Juiz da Lava Jato em Curitiba é suspeito de furto de champanhe
Na última quarta-feira, 22 de outubro, o juiz federal Eduardo Appio, que já passou pela Lava Jato e tinha uma postura crítica em relação a alguns métodos da operação, se viu no centro de uma polêmica. Ele é investigado por supostamente ter furtado garrafas de champanhe em um supermercado em Blumenau, Santa Catarina. Quando procurado pela imprensa, Appio disse que ainda não tinha informações sobre o caso e que estava buscando entender melhor a situação.
O Tribunal Regional Federal da 4ª Região (TRF-4) confirmou que recebeu uma notificação da Polícia Civil de Santa Catarina sobre o juiz e que tomará as medidas necessárias. Autoridades da polícia revelaram que existem imagens de câmeras de segurança que podem ter registrado o incidente. O TRF-4 ressaltou que a investigação será feita de forma sigilosa. Em casos como esse, o tribunal normalmente inicia um Procedimento Administrativo Disciplinar (PAD) contra o magistrado.
Eduardo Appio atuou na 13ª Vara de Curitiba, conhecida como a “Vara da Lava Jato”, entre fevereiro e maio de 2023. Durante sua atuação, ele fez críticas abertas aos métodos utilizados na operação, que começou em 2014, e questionou a postura de figuras como o ex-juiz Sergio Moro e o ex-procurador Deltan Dallagnol. Appio chegou a assinar decisões polêmicas e enfrentou um pedido de suspeição do Ministério Público Federal (MPF), que levantou questões sobre seus laços com lideranças do PT.

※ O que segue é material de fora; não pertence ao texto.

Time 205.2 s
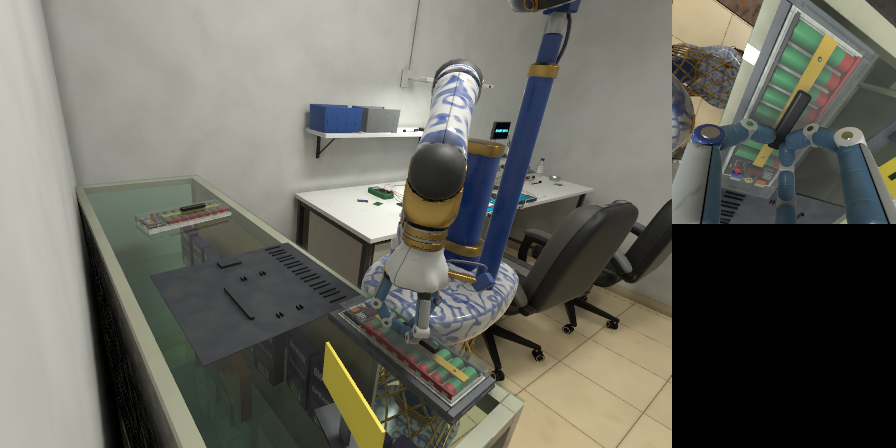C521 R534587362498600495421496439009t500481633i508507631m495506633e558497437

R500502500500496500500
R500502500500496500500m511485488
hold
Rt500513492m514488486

Uma das situações que levantou mais questionamentos sobre Appio foi uma ligação que ele fez para o advogado João Eduardo Barreto Malucelli, sócio de Sergio Moro em um escritório de advocacia. Na conversa, Appio se passou por outra pessoa para tentar descobrir se João Eduardo era filho ou sobrinho do desembargador federal Marcelo Malucelli, que na época era relator de processos da Lava Jato. Publicamente, Appio negou ter feito a ligação, mas admitiu durante uma entrevista em setembro de 2024 que estava tentando esclarecer questões de isenção no julgamento de casos que envolviam Rodrigo Tacla Duran, um advogado que era adversário de Moro.
Esse episódio resultou em um processo disciplinar contra Appio na Corregedoria do TRF-4, mas ele conseguiu transferir a análise do caso para o Conselho Nacional de Justiça (CNJ). A situação de Appio continua a ser monitorada, enquanto ele lida com as repercussões de suas ações, tanto na esfera judicial quanto na opinião pública.